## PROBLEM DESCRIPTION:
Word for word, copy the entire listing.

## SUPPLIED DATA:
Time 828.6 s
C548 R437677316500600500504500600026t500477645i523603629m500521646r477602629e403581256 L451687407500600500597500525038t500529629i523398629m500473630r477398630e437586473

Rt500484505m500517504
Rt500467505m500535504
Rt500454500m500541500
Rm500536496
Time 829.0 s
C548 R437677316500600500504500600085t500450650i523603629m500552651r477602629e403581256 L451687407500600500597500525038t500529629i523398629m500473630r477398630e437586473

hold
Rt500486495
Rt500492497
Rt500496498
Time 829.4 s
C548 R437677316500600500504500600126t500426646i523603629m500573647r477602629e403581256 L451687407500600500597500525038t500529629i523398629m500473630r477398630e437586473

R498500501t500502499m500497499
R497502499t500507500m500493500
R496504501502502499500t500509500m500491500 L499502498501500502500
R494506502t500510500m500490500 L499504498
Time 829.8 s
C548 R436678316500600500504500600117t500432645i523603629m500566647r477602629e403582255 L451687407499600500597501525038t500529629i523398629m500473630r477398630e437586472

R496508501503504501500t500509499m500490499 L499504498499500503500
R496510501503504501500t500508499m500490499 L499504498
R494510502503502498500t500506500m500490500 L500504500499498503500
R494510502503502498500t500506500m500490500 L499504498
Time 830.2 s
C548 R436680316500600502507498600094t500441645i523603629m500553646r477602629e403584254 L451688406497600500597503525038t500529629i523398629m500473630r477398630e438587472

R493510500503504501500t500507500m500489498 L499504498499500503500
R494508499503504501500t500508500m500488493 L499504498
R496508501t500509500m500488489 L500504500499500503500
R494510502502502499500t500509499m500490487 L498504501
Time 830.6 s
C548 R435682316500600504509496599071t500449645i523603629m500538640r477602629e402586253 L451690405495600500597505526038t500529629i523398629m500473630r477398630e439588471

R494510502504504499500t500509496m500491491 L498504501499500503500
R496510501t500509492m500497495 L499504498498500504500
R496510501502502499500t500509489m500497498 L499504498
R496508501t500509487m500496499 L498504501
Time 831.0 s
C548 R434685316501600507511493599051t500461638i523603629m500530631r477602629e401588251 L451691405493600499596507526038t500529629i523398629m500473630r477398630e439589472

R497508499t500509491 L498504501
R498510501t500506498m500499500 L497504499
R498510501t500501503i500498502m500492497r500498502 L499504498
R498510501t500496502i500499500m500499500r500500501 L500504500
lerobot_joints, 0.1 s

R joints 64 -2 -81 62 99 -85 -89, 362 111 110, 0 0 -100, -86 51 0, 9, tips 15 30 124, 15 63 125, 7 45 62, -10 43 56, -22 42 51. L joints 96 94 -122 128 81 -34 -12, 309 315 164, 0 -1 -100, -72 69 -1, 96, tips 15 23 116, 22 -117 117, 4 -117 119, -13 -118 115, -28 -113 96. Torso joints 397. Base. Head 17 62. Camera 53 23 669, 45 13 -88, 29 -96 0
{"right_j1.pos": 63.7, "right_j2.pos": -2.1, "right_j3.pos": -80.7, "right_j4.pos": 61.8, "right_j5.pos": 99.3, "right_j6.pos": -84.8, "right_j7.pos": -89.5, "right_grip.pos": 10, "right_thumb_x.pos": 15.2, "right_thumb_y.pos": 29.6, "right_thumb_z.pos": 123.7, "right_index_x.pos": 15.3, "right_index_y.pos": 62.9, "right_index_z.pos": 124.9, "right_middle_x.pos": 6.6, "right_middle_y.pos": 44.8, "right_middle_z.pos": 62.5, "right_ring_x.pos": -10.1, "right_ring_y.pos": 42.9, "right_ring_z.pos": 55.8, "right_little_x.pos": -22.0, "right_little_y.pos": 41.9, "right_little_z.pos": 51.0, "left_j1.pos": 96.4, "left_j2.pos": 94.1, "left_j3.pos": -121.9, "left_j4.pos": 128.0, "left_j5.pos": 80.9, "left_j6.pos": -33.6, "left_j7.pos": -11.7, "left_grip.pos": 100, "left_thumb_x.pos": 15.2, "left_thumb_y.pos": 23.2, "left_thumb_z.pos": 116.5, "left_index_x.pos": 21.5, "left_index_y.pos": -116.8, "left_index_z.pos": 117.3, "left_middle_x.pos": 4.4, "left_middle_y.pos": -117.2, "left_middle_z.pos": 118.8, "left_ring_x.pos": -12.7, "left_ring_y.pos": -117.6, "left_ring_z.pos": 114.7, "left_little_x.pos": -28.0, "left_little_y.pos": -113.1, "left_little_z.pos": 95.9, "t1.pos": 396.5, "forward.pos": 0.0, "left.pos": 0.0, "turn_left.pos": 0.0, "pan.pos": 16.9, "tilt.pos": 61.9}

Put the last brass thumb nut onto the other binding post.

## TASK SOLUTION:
Time 828.6 s
C548 R437677316500600500504500600026t500477645i523603629m500521646r477602629e403581256 L451687407500600500597500525038t500529629i523398629m500473630r477398630e437586473

Rt500484505m500517504
Rt500467505m500535504
Rt500454500m500541500
Rm500536496
Time 829.0 s
C548 R437677316500600500504500600085t500450650i523603629m500552651r477602629e403581256 L451687407500600500597500525038t500529629i523398629m500473630r477398630e437586473

hold
Rt500486495
Rt500492497
Rt500496498
Time 829.4 s
C548 R437677316500600500504500600126t500426646i523603629m500573647r477602629e403581256 L451687407500600500597500525038t500529629i523398629m500473630r477398630e437586473

R498500501t500502499m500497499
R497502499t500507500m500493500
R496504501502502499500t500509500m500491500 L499502498501500502500
R494506502t500510500m500490500 L499504498
Time 829.8 s
C548 R436678316500600500504500600117t500432645i523603629m500566647r477602629e403582255 L451687407499600500597501525038t500529629i523398629m500473630r477398630e437586472

R496508501503504501500t500509499m500490499 L499504498499500503500
R496510501503504501500t500508499m500490499 L499504498
R494510502503502498500t500506500m500490500 L500504500499498503500
R494510502503502498500t500506500m500490500 L499504498
Time 830.2 s
C548 R436680316500600502507498600094t500441645i523603629m500553646r477602629e403584254 L451688406497600500597503525038t500529629i523398629m500473630r477398630e438587472

R493510500503504501500t500507500m500489498 L499504498499500503500
R494508499503504501500t500508500m500488493 L499504498
R496508501t500509500m500488489 L500504500499500503500
R494510502502502499500t500509499m500490487 L498504501
Time 830.6 s
C548 R435682316500600504509496599071t500449645i523603629m500538640r477602629e402586253 L451690405495600500597505526038t500529629i523398629m500473630r477398630e439588471

R494510502504504499500t500509496m500491491 L498504501499500503500
R496510501t500509492m500497495 L499504498498500504500
R496510501502502499500t500509489m500497498 L499504498
R496508501t500509487m500496499 L498504501
Time 831.0 s
C548 R434685316501600507511493599051t500461638i523603629m500530631r477602629e401588251 L451691405493600499596507526038t500529629i523398629m500473630r477398630e439589472

R497508499t500509491 L498504501
R498510501t500506498m500499500 L497504499
R498510501t500501503i500498502m500492497r500498502 L499504498
R498510501t500496502i500499500m500499500r500500501 L500504500
lerobot_joints, 0.1 s

R joints 64 -2 -81 62 99 -85 -89, 362 111 110, 0 0 -100, -86 51 0, 9, tips 15 30 124, 15 63 125, 7 45 62, -10 43 56, -22 42 51. L joints 96 94 -122 128 81 -34 -12, 309 315 164, 0 -1 -100, -72 69 -1, 96, tips 15 23 116, 22 -117 117, 4 -117 119, -13 -118 115, -28 -113 96. Torso joints 397. Base. Head 17 62. Camera 53 23 669, 45 13 -88, 29 -96 0
{"right_j1.pos": 63.7, "right_j2.pos": -2.1, "right_j3.pos": -80.7, "right_j4.pos": 61.8, "right_j5.pos": 99.3, "right_j6.pos": -84.8, "right_j7.pos": -89.5, "right_grip.pos": 10, "right_thumb_x.pos": 15.2, "right_thumb_y.pos": 29.6, "right_thumb_z.pos": 123.7, "right_index_x.pos": 15.3, "right_index_y.pos": 62.9, "right_index_z.pos": 124.9, "right_middle_x.pos": 6.6, "right_middle_y.pos": 44.8, "right_middle_z.pos": 62.5, "right_ring_x.pos": -10.1, "right_ring_y.pos": 42.9, "right_ring_z.pos": 55.8, "right_little_x.pos": -22.0, "right_little_y.pos": 41.9, "right_little_z.pos": 51.0, "left_j1.pos": 96.4, "left_j2.pos": 94.1, "left_j3.pos": -121.9, "left_j4.pos": 128.0, "left_j5.pos": 80.9, "left_j6.pos": -33.6, "left_j7.pos": -11.7, "left_grip.pos": 100, "left_thumb_x.pos": 15.2, "left_thumb_y.pos": 23.2, "left_thumb_z.pos": 116.5, "left_index_x.pos": 21.5, "left_index_y.pos": -116.8, "left_index_z.pos": 117.3, "left_middle_x.pos": 4.4, "left_middle_y.pos": -117.2, "left_middle_z.pos": 118.8, "left_ring_x.pos": -12.7, "left_ring_y.pos": -117.6, "left_ring_z.pos": 114.7, "left_little_x.pos": -28.0, "left_little_y.pos": -113.1, "left_little_z.pos": 95.9, "t1.pos": 396.5, "forward.pos": 0.0, "left.pos": 0.0, "turn_left.pos": 0.0, "pan.pos": 16.9, "tilt.pos": 61.9}

Put the last brass thumb nut onto the other binding post.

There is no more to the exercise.